Forsythe looked down at his frock shirt, a loose, shabby affair that was belted at his waist over well-worn duck trousers, and shrugged. He hadn't expected to make any kind of official visit, and he was damned if he was going to apologize for his appearance.

“And you ain't even shaved,” went on the other, who was himself indecently stubbled. “What's happened to our navy, huh? Is there no martial pride any more? You could be two of those goddamned privateers that prey on this coast—
insurgents!
—for all we can tell.”

Forsythe snapped, “This is Passed Midshipman Kingman, and I am Lieutenant Forsythe. We're officers with the U.S. Exploring Expedition.”

“You say
sir
when you speak to me, son,” the other snapped right back. “That is, if you are indeed a confounded navy man. I pay my taxes, you know—and it's no insignificant figure!—which counts me as your employer. And where's your confounded ship? Or does the navy send its men out in boats now?
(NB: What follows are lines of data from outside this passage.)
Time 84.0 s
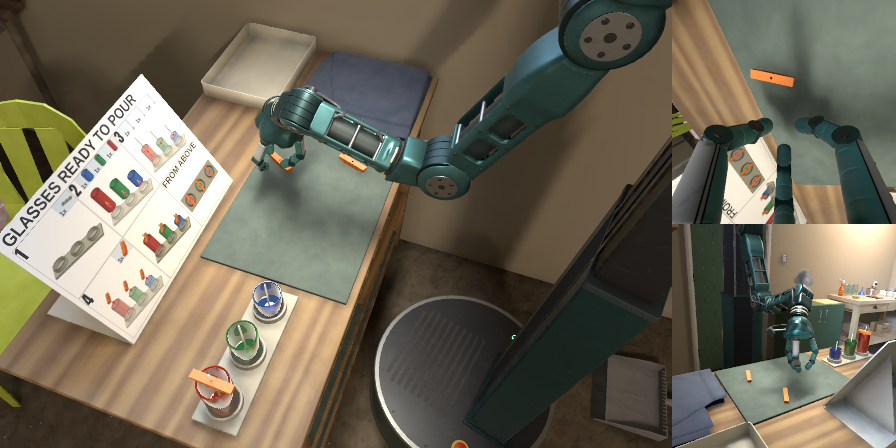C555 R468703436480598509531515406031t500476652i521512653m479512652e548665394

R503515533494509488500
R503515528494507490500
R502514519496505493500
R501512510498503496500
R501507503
Where the hell did you materialize from?”

“We're with U.S. Brig
Swallow,
” said Forsythe, thoroughly nettled, and again jerked his head in the direction of the headland. “She's within call, believe me.”

“So you command the brig's tender?” the other said, his tone disdainful. “Well, that makes sense,” he allowed, and finally unbent enough to introduce himself. “Ezekiel Reed. Owner and captain of the
Annawan
—and owner of that poor wreck on the beach, too. An exploring expedition, huh?” His little eyes had gone very sharp. “You haven't come to explore here, surely?”